What is Lactic Acid Build-Up?
Lactic acid buildup in cats happens when a normally occurring chemical, lactic acid, is not properly disposed of by your cat’s internal systems. In a healthy cat, lactic acid is produced in the muscles after intense physical activity. Excess lactic acid is then disposed of by your cat’s organs, including their kidneys and liver. Lactic acid build-up, or lactic acidosis, happens when these processes cease to function and lactic acid accumulates in the body.
Symptoms of Lactic Acid Build-Up in Cats
Lactic acid buildup in your cat typically will occur due to an underlying condition or disease. While these underlying conditions may vary, there are symptoms to watch for that may indicate your cat is suffering from lactic acid build up.
- Rapid breathing
- Stomach Pains
- Lack of appetite
Prolonged lactic acid build up may result in:
- Heart issues
- Organ failure
- Traumatic Shock
Causes of Lactic Acid Build-Up in Cats
There are a number of underlying conditions that can cause lactic acid build-up. Since this tends to be a symptom of a systemic disease or condition, there may be other symptoms to indicate the cause of lactic acid build up. Some of the underlying conditions that cause lactic acid build up are:
- Heart failure
- Liver failure
- Insufficient oxygen in the blood
Diagnosis of Lactic Acid Build-Up in Cats
As with many disorders, your vet will begin the diagnosis of lactic acid buildup in your cat by conducting a thorough examination.

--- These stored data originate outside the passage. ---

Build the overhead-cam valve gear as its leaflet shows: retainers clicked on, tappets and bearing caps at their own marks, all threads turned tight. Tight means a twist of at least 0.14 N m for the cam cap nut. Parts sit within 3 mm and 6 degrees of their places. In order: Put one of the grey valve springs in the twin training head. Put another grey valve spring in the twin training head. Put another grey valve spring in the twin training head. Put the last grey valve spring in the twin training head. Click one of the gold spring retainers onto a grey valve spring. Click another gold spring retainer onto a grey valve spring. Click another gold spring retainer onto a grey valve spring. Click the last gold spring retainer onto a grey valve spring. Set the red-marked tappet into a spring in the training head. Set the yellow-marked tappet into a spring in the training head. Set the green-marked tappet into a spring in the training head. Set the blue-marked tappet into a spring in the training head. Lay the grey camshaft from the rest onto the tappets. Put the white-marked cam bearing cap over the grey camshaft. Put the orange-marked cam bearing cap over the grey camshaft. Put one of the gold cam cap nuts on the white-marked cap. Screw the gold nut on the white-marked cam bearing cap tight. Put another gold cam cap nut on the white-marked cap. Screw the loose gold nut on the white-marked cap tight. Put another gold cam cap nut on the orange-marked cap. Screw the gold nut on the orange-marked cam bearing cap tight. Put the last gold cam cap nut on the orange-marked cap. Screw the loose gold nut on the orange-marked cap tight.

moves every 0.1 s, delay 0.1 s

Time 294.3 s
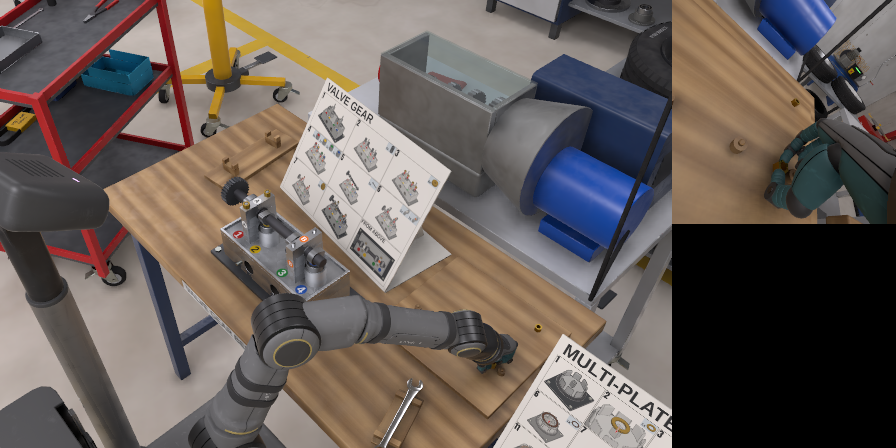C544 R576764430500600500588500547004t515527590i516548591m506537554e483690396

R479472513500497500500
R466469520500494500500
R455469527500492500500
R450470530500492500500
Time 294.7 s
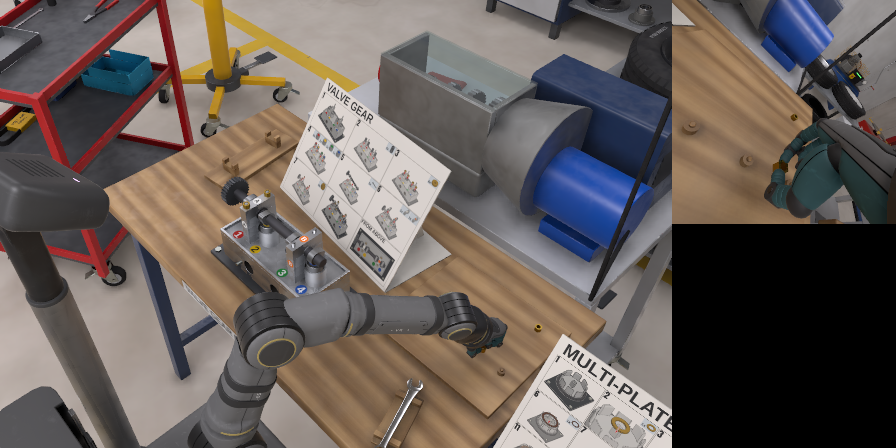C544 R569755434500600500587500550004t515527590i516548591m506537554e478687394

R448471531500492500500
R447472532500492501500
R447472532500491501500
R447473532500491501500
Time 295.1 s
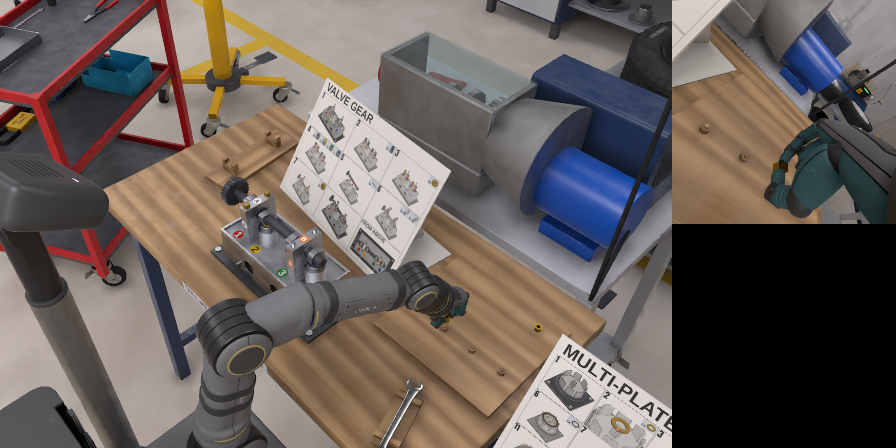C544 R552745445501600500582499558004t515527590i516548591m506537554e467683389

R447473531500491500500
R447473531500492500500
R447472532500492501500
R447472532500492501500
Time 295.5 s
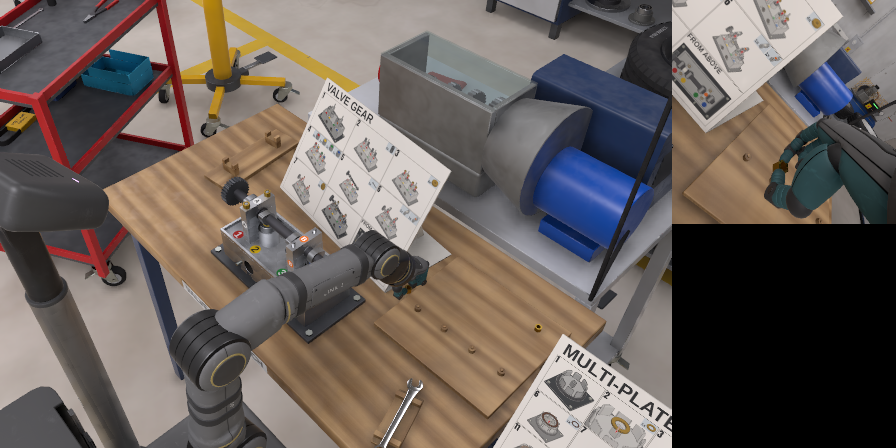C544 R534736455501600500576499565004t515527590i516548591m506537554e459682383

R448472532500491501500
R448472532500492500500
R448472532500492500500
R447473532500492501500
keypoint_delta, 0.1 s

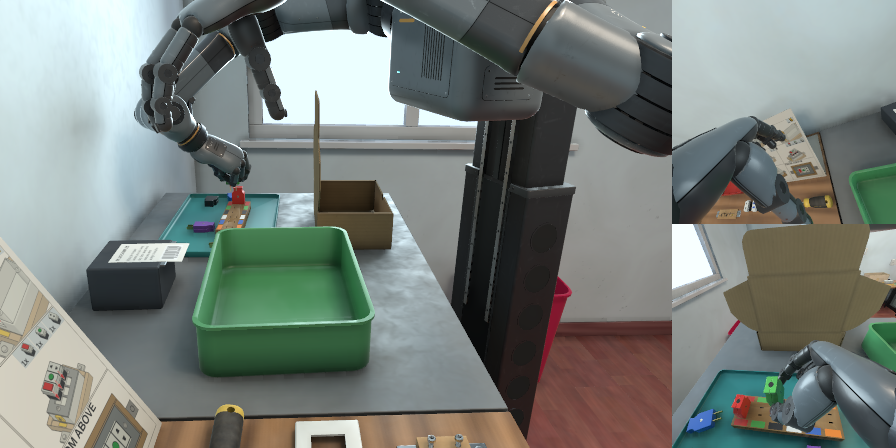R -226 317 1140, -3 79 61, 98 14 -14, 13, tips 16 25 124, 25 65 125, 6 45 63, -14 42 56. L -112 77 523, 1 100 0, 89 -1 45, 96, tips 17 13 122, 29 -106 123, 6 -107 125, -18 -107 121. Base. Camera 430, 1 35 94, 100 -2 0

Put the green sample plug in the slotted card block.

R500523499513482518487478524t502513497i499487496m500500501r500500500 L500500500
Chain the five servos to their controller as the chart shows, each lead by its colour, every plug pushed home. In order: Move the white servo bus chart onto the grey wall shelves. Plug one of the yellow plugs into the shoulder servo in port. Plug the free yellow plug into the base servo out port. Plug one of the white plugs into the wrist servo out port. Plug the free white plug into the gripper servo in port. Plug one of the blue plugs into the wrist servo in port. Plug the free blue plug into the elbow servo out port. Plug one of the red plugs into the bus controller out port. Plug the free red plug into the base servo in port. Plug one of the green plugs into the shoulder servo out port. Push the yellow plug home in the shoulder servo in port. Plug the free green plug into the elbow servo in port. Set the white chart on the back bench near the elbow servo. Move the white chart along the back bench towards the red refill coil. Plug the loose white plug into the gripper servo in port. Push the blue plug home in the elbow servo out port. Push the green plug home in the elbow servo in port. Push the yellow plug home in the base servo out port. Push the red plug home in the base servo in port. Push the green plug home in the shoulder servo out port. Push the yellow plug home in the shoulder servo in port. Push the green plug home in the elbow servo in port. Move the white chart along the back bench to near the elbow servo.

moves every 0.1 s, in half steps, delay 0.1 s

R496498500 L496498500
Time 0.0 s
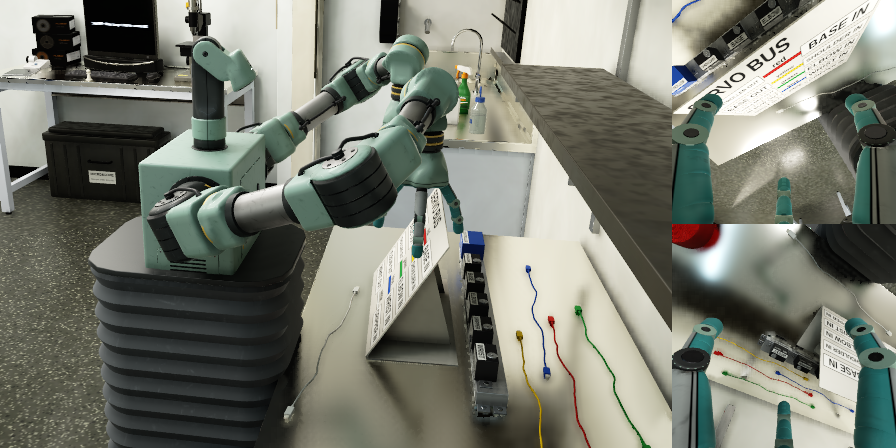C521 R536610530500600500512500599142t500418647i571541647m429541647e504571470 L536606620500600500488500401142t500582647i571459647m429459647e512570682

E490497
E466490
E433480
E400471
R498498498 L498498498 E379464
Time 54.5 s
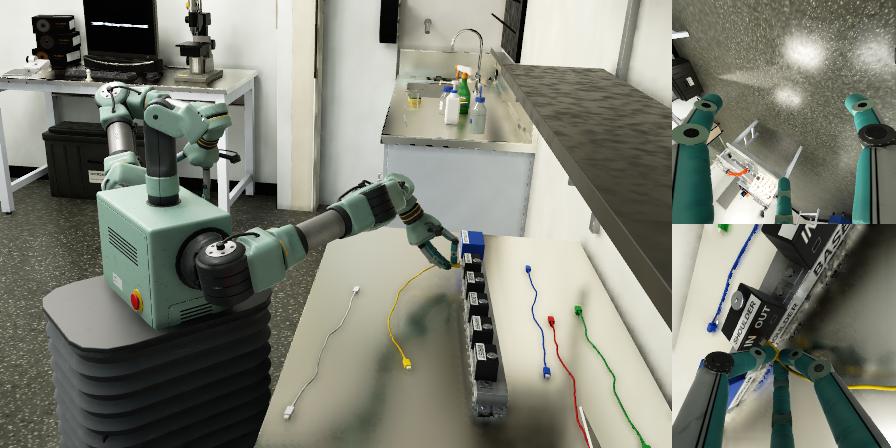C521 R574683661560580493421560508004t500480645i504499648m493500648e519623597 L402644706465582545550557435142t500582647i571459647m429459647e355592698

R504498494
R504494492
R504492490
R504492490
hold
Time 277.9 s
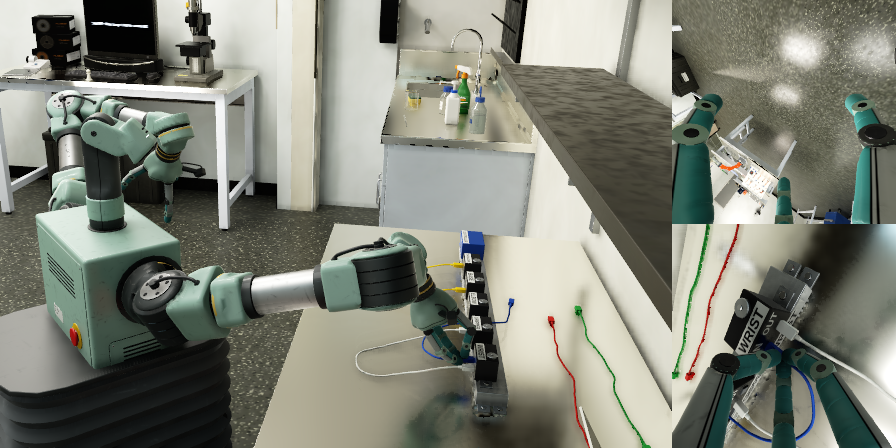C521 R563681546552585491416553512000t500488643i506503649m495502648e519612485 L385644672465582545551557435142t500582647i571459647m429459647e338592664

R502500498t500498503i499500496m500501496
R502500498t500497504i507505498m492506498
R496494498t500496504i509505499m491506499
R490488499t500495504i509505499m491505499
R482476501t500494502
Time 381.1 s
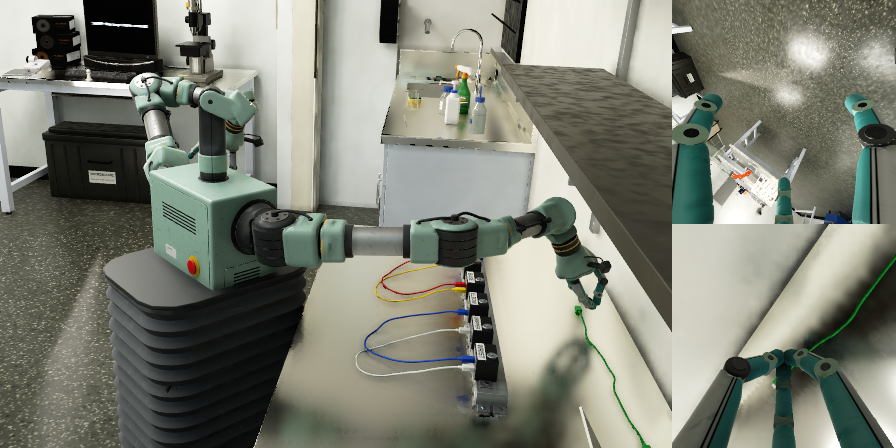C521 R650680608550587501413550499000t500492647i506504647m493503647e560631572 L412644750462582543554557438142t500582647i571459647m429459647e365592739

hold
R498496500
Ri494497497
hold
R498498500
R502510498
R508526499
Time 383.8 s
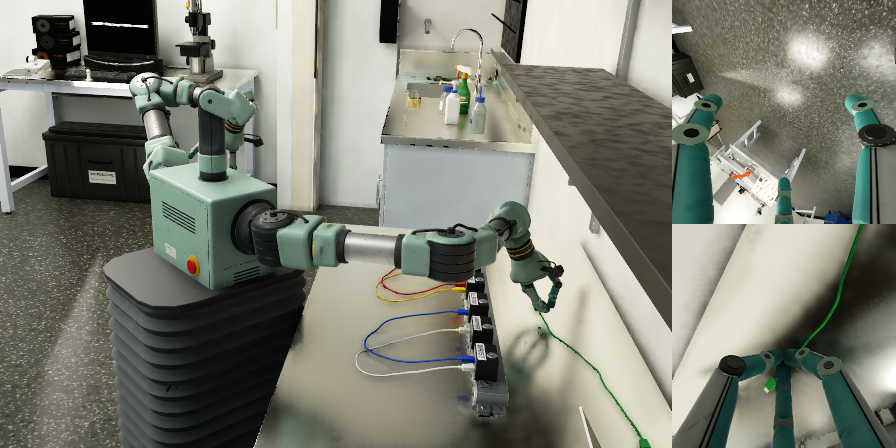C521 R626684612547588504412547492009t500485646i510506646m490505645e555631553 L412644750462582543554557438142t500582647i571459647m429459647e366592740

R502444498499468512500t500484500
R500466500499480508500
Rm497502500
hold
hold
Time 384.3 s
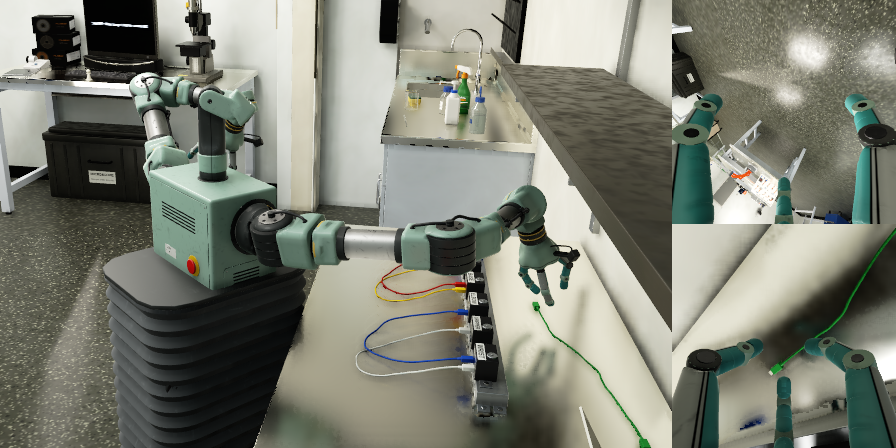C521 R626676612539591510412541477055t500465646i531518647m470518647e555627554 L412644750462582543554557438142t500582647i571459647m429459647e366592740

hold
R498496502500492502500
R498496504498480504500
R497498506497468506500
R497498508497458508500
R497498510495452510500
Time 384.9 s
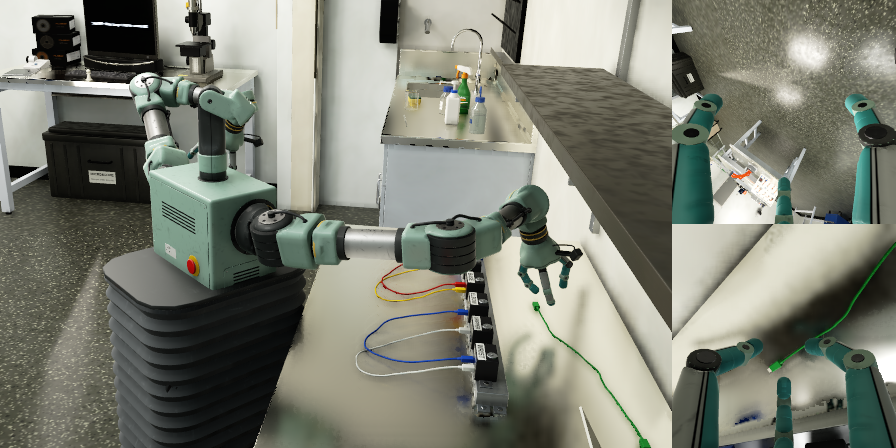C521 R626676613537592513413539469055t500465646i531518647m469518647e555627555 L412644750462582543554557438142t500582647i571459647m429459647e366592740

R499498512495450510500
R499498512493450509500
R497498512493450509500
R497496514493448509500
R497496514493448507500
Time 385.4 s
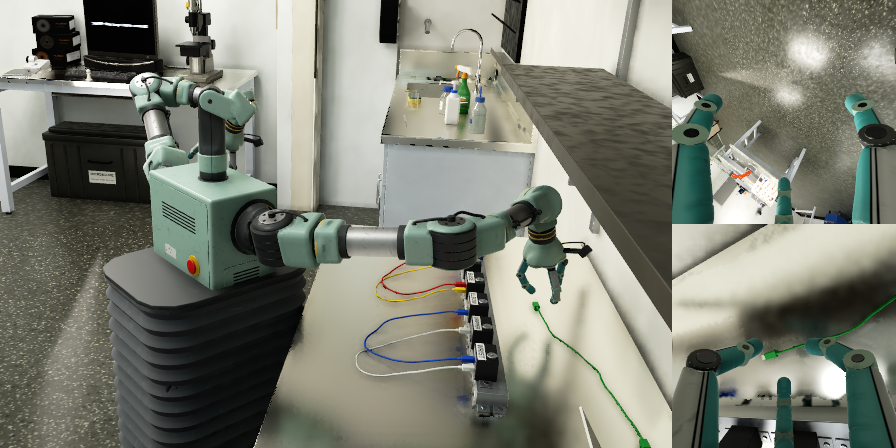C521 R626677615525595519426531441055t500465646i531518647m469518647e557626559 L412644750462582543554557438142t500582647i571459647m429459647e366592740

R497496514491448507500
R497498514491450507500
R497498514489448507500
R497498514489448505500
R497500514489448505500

Your veterinarian will be attempting to rule out other serious conditions. They will also be attempting to determine the underlying cause of the lactic acid build up. An examination of the gums and the pads of the feet may help determine proper hydration. The proper pink color of the gums will also help rule out, or identify, anemia in your cat.
In addition to the exam, your veterinarian will conduct a full series of blood tests in order to measure the levels of lactic acid in your cat’s blood. A blood test is conducted with a simple blood draw, performed by your veterinarian or a vet-tech. A needle will be inserted into your cat’s vein and a small quantity of blood removed into a sterile container. The blood will then be sent to a specialized laboratory for testing.
During the blood draw, your cat may need to be restrained or held down, in order to facilitate the insertion of the needle. Typically, anesthesia is not needed for this type of procedure. This is a relatively painless process for your cat and is the definitive method for diagnosing lactic acid build up. Both the blood tests and the physical exam will also aid your veterinarian in determining the underlying cause of the condition.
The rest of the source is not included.